With several courses on online platforms, teachers are often curious about how many students were cheating in the free online class in the absence of online exam proctoring.
To figure this out, some institutions created an exam that had many different answer keys and some 60,000 distinct ways to earn a perfect score. As the answer keys were unique, each of them could be tracked separately.
The system tracks the 6,000 students who took the test (of the 48,000 enrolled in the course) to see if they would share answers. According to the analysis, out of those 6,000 students, it is likely that 20 had cheated. The additional observation led to determine that the cheating had been pretty low tech.
An online chat program was used where ten students appeared to have collaborated on the exam, whereas 10 others appeared to have shared answers via e-mail. But some have taken the small number of cheaters as a good sign.
That’s surprisingly low if you think about it. The techniques, such as e-mailing the answer key or collectively completing the exam in a chat room, literally anyone could think of that. And there’s nothing, technically, that we could do to stop them from doing it, other than having great online proctoring services.
Higher-tech options on the table: a system of online proctoring, currently under development, in which students put their identification cards in front of their webcam and later take the exam, meanwhile a proctor proctors them via the internet.
Of course, all the cheating would not be stopped.
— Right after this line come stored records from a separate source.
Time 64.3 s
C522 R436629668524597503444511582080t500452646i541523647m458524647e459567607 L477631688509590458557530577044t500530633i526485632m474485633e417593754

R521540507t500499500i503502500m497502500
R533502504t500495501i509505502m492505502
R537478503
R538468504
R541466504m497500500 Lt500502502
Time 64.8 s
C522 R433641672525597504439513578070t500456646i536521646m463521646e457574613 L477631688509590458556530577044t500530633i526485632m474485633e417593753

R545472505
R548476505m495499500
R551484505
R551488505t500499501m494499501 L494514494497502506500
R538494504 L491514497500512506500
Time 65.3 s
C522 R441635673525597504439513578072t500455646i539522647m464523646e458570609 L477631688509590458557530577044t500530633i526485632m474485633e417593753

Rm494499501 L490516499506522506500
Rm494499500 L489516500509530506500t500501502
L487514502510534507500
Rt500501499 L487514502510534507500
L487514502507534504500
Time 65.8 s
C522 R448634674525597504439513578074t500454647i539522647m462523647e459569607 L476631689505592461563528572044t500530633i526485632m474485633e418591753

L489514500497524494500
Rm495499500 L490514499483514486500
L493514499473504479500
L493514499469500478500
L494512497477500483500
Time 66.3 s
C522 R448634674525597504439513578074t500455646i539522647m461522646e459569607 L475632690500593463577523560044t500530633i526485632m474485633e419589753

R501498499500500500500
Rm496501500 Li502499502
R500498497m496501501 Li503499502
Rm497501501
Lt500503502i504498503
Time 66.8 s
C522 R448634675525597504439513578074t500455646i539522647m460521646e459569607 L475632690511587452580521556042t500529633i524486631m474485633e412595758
Think, how to stop a candidate from mouthing answers to the test taker? Here, remote online exam proctoring could act as a deterrent.
There are 3 basic-level MOOCs, introduced by a renowned institute including English composition, psychology, and physics. There is also a consideration for incorporating high-tech online proctoring authentication processes, say facial recognition software. The world seems to be going toward test proctoring for a reason.
There is a worrisome thought circulating that designing courses with cheating in mind will cause MOOCs to lose too much of their openness. We can’t get too crazy about cheating.
We have to accept the fact that we can’t make this thing airtight, and if we try to make it more airtight, the worse it becomes an educational experience. Cheating is not something to eliminate, find ways to bring in online proctoring .
It is the time where brick-and-mortar teacher training programs are under scrutiny, remember, the online teacher training has the potential to either help or jeopardize efforts of refining public education.
With the advent of technology, internet classes could widen access to the profession and be a solution to teacher shortages. But if remote exam proctoring can’t ensure quality, they’ll instead just pump thousands of ill-prepared teachers into the system.
One can join teacher-hopefuls in a virtual course to explore how well the rapidly growing field is preparing individuals for the classroom.
There is a required course in the master’s program for teachers-to-be, which covers subjects of standardized testing, teaching in multicultural classrooms and, yes, the history of public schools in America.
According to some, they learned a lot about education but little about how to conduct themselves in a classroom. That was partly because this class, didn’t cover specific teaching strategies.
Some skeptics question whether the basic lack of human interaction during an online class can lead to problems down the road.
When teachers trained online regarding the proctored exam, they noticed problems maybe could have helped earlier,” such as the way a teacher answers student questions. What it says is we really have to start earlier in designing our online classes to be much more interactive.